Für Herrn Wei, einen Gelehrten im Ruhestand
Du Fu (712-770, Tang-Dynastie)
Zu leben, ohne sich zu treffen, ist wie Sternbilder, die sich voneinander wegbewegen.
Was ist das heute für ein Abend, an dem wir dasselbe Kerzenlicht teilen?
Ganz gleich, wie lange die Jugend dauern konnte, nun ist unsere Haarpracht bereits ergraut.
Feststellend, dass die Hälfte unserer Freunde bereits in der Geisterwelt ist, heulen wir schockiert und ungläubig auf.
Wie konnten wir ahnen, dass zwanzig Jahre ins Land ziehen würden, bevor ich erneut dein Zuhause betrete?
Bevor wir uns trennten, warst du noch unverheiratet.
Schau nun die Reihe von Jungen und Mädchen an, die den Freund ihres Vaters freudestrahlend begrüßen und fragen, woher ich komme.
Bevor ich meine Antwort geben kann, servieren die Kinder bereits Speis und Trank:
Frühlingszwiebeln im Abendregen geschnitten, frisch gedämpfter Reis mit gelber Hirse.

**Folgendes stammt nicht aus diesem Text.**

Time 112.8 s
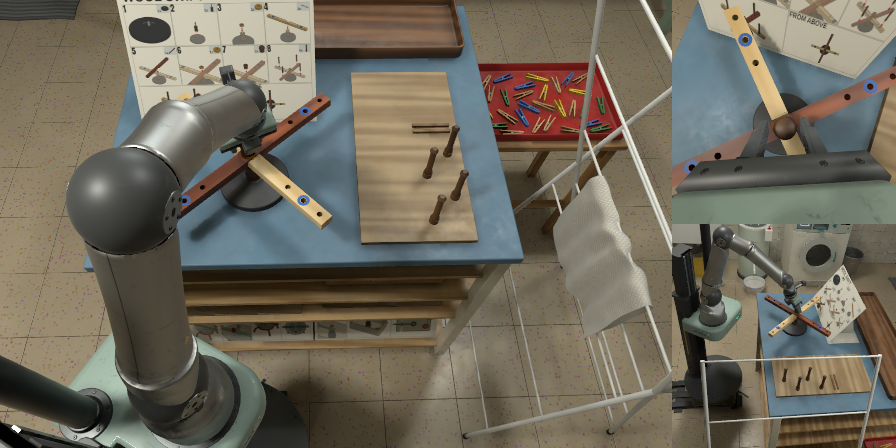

„Ein Wiedersehen könnte schwierig sein“, sagtest du, während du zehn Gläser Wein auf einmal einschenktest.
Die zehn Weinkelche machten mich nicht betrunken,bewegt war ich indes von deiner alten Zuneigung.
Morgen wird uns ein hoher Berg trennen, wenn wir wieder ins weltliche Geschehen eintauchen.

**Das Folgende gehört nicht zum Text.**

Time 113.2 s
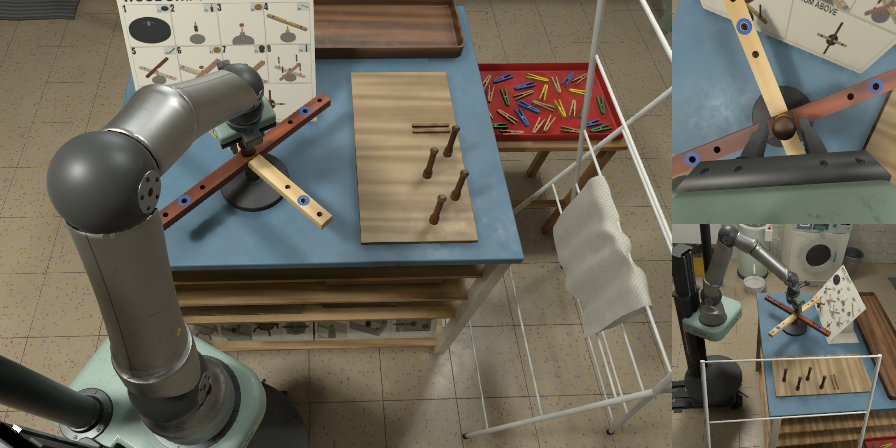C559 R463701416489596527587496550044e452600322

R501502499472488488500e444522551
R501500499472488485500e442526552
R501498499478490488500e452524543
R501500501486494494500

Gedanken einer nächtlichen Reise
Eine Brise weht über das grasbewachsene Ufer, allein der Mast eines Schiffes ragt in die Nacht.
Ein Stern scheint weit über das Land, der Mond folgt dem großen Fluss.
Rührt mein Ruhm vom Schreiben allein?
Vom Beruf gealtert und erkrankt, ruhe ich mich aus.
Ich treibe so dahin, womit lässt es sich vergleichen?
Zwischen Himmel und Erde, eine einsame Möwe.